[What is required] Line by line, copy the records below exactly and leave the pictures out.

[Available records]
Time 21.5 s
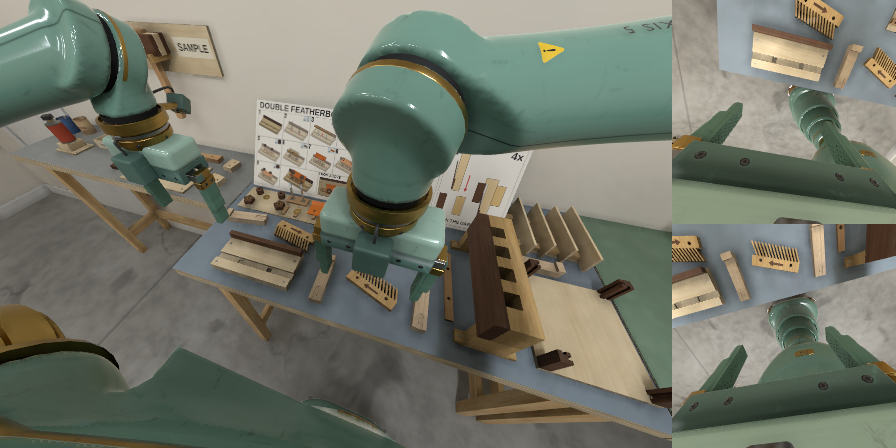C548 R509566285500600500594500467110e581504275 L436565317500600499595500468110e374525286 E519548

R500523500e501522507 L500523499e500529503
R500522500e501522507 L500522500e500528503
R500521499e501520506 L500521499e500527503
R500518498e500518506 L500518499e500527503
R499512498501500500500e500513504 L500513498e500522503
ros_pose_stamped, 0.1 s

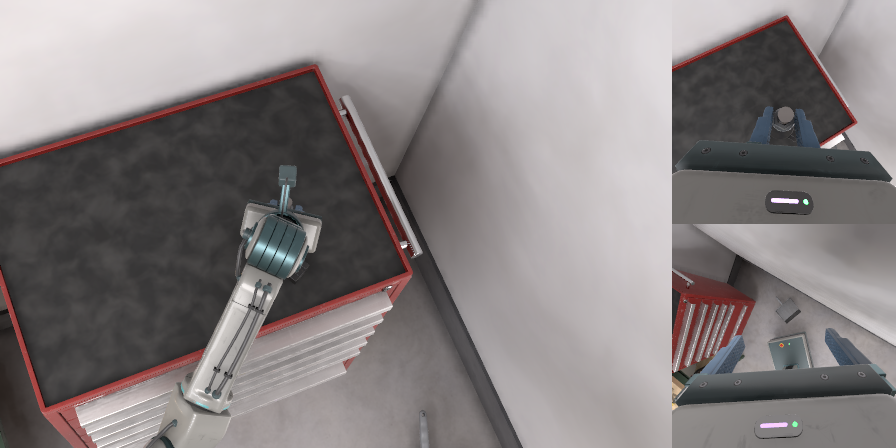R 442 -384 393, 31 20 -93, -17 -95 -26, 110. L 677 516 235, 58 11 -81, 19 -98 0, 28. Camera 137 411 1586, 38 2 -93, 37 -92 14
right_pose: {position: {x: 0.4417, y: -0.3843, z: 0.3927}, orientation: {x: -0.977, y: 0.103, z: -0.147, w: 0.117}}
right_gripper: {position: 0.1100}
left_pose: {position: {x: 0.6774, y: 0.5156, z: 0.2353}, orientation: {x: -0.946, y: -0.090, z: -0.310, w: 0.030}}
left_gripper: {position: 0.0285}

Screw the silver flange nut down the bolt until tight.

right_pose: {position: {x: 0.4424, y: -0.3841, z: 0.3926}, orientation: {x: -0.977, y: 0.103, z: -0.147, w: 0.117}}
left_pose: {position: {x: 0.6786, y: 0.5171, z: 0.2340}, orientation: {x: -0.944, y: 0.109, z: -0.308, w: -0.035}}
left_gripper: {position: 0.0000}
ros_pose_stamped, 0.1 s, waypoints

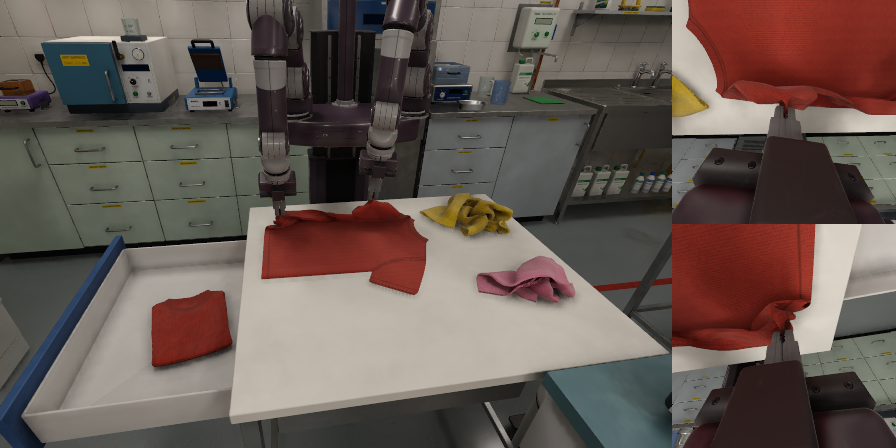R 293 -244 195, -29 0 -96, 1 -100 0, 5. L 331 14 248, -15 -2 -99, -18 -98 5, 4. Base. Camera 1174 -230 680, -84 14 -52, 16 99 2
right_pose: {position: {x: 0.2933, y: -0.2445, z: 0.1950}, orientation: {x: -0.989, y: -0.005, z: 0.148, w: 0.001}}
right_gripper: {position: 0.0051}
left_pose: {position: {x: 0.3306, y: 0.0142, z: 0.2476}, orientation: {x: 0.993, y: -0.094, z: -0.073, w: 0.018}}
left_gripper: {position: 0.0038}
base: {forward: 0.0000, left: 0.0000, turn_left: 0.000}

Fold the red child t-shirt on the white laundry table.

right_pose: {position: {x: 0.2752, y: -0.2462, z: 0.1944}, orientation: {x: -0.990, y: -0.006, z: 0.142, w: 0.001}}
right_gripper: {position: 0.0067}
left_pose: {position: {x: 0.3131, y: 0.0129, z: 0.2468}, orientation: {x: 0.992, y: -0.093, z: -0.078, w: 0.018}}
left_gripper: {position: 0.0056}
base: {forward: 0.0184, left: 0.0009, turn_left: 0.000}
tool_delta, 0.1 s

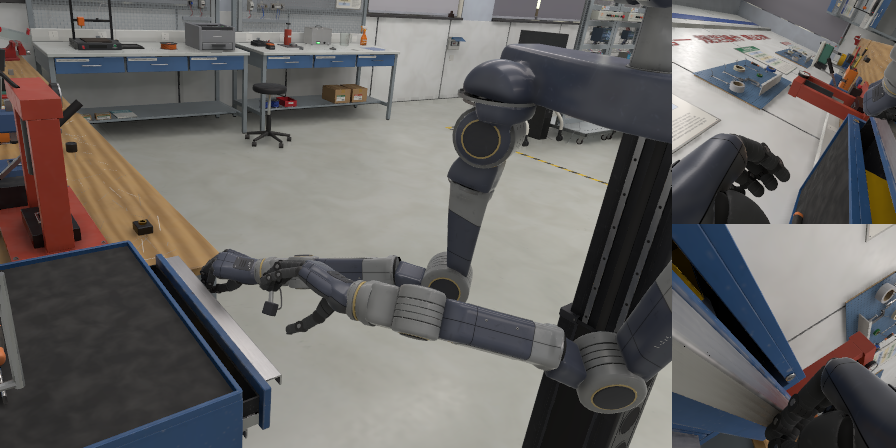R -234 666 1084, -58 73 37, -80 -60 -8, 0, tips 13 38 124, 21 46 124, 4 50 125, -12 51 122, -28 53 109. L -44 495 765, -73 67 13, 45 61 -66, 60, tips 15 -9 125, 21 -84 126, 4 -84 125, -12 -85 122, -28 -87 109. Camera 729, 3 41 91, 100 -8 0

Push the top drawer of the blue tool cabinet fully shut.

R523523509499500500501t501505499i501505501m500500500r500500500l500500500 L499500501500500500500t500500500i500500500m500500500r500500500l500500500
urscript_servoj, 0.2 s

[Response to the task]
Time 21.5 s
C548 R509566285500600500594500467110e581504275 L436565317500600499595500468110e374525286 E519548

R500523500e501522507 L500523499e500529503
R500522500e501522507 L500522500e500528503
R500521499e501520506 L500521499e500527503
R500518498e500518506 L500518499e500527503
R499512498501500500500e500513504 L500513498e500522503
ros_pose_stamped, 0.1 s

R 442 -384 393, 31 20 -93, -17 -95 -26, 110. L 677 516 235, 58 11 -81, 19 -98 0, 28. Camera 137 411 1586, 38 2 -93, 37 -92 14
right_pose: {position: {x: 0.4417, y: -0.3843, z: 0.3927}, orientation: {x: -0.977, y: 0.103, z: -0.147, w: 0.117}}
right_gripper: {position: 0.1100}
left_pose: {position: {x: 0.6774, y: 0.5156, z: 0.2353}, orientation: {x: -0.946, y: -0.090, z: -0.310, w: 0.030}}
left_gripper: {position: 0.0285}

Screw the silver flange nut down the bolt until tight.

right_pose: {position: {x: 0.4424, y: -0.3841, z: 0.3926}, orientation: {x: -0.977, y: 0.103, z: -0.147, w: 0.117}}
left_pose: {position: {x: 0.6786, y: 0.5171, z: 0.2340}, orientation: {x: -0.944, y: 0.109, z: -0.308, w: -0.035}}
left_gripper: {position: 0.0000}
ros_pose_stamped, 0.1 s, waypoints

R 293 -244 195, -29 0 -96, 1 -100 0, 5. L 331 14 248, -15 -2 -99, -18 -98 5, 4. Base. Camera 1174 -230 680, -84 14 -52, 16 99 2
right_pose: {position: {x: 0.2933, y: -0.2445, z: 0.1950}, orientation: {x: -0.989, y: -0.005, z: 0.148, w: 0.001}}
right_gripper: {position: 0.0051}
left_pose: {position: {x: 0.3306, y: 0.0142, z: 0.2476}, orientation: {x: 0.993, y: -0.094, z: -0.073, w: 0.018}}
left_gripper: {position: 0.0038}
base: {forward: 0.0000, left: 0.0000, turn_left: 0.000}

Fold the red child t-shirt on the white laundry table.

right_pose: {position: {x: 0.2752, y: -0.2462, z: 0.1944}, orientation: {x: -0.990, y: -0.006, z: 0.142, w: 0.001}}
right_gripper: {position: 0.0067}
left_pose: {position: {x: 0.3131, y: 0.0129, z: 0.2468}, orientation: {x: 0.992, y: -0.093, z: -0.078, w: 0.018}}
left_gripper: {position: 0.0056}
base: {forward: 0.0184, left: 0.0009, turn_left: 0.000}
tool_delta, 0.1 s

R -234 666 1084, -58 73 37, -80 -60 -8, 0, tips 13 38 124, 21 46 124, 4 50 125, -12 51 122, -28 53 109. L -44 495 765, -73 67 13, 45 61 -66, 60, tips 15 -9 125, 21 -84 126, 4 -84 125, -12 -85 122, -28 -87 109. Camera 729, 3 41 91, 100 -8 0

Push the top drawer of the blue tool cabinet fully shut.

R523523509499500500501t501505499i501505501m500500500r500500500l500500500 L499500501500500500500t500500500i500500500m500500500r500500500l500500500
urscript_servoj, 0.2 s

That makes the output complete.